A strange coincidence this afternoon

I truly love technology, especially when it lets me find marvelous things. If you’ve been here before, you’ll note the change of format. Well, it’s entailed a LOT of editing, link checking, replacing photographs that somehow disappeared in the switch.  So, I’m likely a little squirrely side. (Frankie would probably flat-out bitchy since the last time he walked across the keyboard.) I was just editing a blog post on Roast Duck with Fresh Fig Sauce, thinking that since it’s summertime, there will be figs. . . .

My email popped up notification of a  “like”  from a blog that I just discovered and started following.   From Alfred’s with Love.  WordPress put this one up on my list of recommended blogs yesterday, and I went to check it out.  I liked, I followed.Thank you, WordPress!

I’m seriously addicted to good writing about food, eating, dining, or even just the occasional graze, or an excellent sandwich (See Bibliography page).  As usual, the WordPress email included some links–Sea Bass and eat it caught my eye, and I was just roaming around. Perhaps because I had just been looking at duck on my blog I pulled down the recipe index and clicked on duck.

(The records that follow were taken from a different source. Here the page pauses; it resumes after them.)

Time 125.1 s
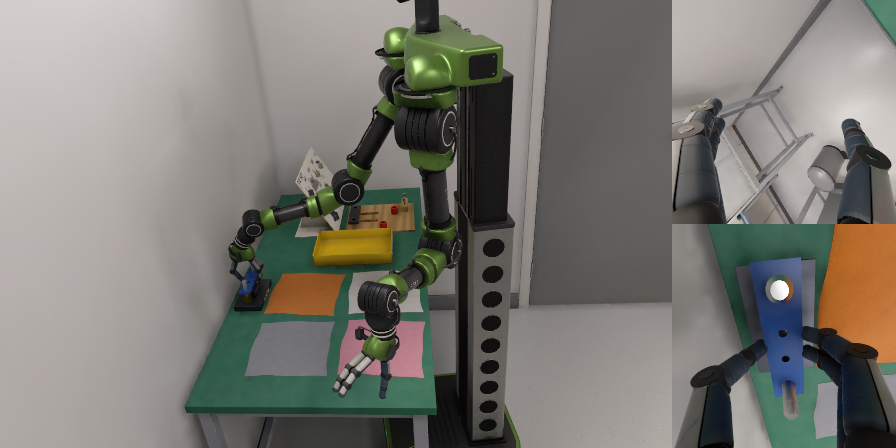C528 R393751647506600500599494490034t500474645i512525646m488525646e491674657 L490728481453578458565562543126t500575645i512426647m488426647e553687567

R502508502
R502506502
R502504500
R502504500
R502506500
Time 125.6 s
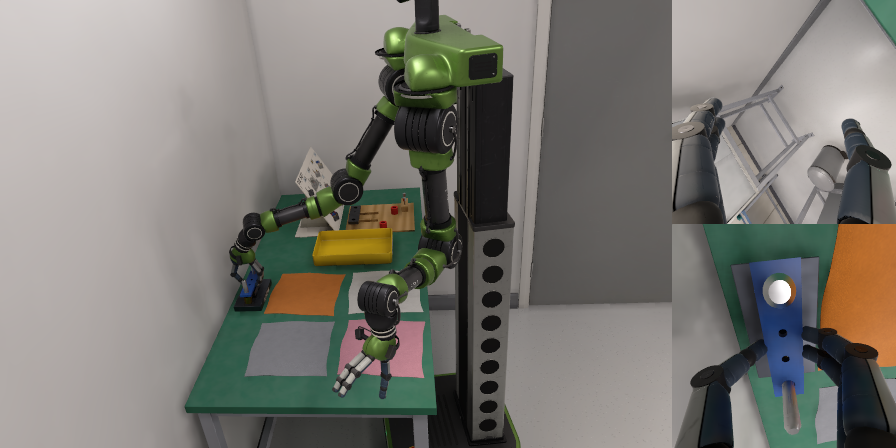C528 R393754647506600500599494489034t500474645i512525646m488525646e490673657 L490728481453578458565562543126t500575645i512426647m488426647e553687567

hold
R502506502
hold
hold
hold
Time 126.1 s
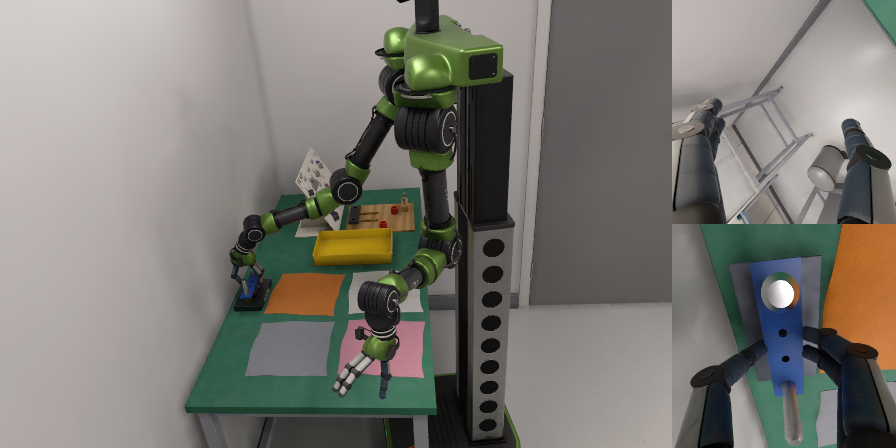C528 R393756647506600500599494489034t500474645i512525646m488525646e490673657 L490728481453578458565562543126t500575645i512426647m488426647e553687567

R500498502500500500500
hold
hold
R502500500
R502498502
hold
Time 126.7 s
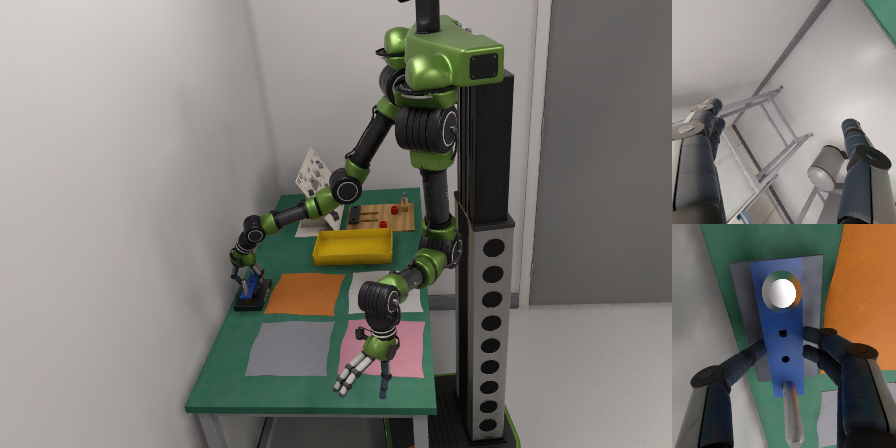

What I found first was Duck à l’epoisses. Epoisses is one of my two favorite cheeses (the other being Brin d’Amour or Fleur de Maquis).  I’d never thought of combining it with duck until I saw this recipe, and it’s left me drooling on my keyboard, even if it is so hot right now that I’d not want duck for dinner. This is a keeper of a recipe–come some cooler days and I’ll be looking for Epoisses cheese to try this (unfortunately it’s not one that I can just walk into the cheese shop and get here in Durham).

You’ve got the links here; you really should go check out this blog because there delightful reading, and some great anticipation with the recipes.

Beet salad with feta

I’m in a work rush with a close deadline on a book that I’m indexing and that means that any heavy duty cooking (anything that requires turning on the stove, or pushing a button on the microwave) is out for the next few days. In need of lunch, I perused the fridge contents.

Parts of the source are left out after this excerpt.